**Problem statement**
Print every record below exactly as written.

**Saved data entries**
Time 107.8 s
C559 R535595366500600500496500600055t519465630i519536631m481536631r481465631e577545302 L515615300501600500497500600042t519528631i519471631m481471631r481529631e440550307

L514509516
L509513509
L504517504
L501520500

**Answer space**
Time 107.8 s
C559 R535595366500600500496500600055t519465630i519536631m481536631r481465631e577545302 L515615300501600500497500600042t519528631i519471631m481471631r481529631e440550307

L514509516
L509513509
L504517504
L501520500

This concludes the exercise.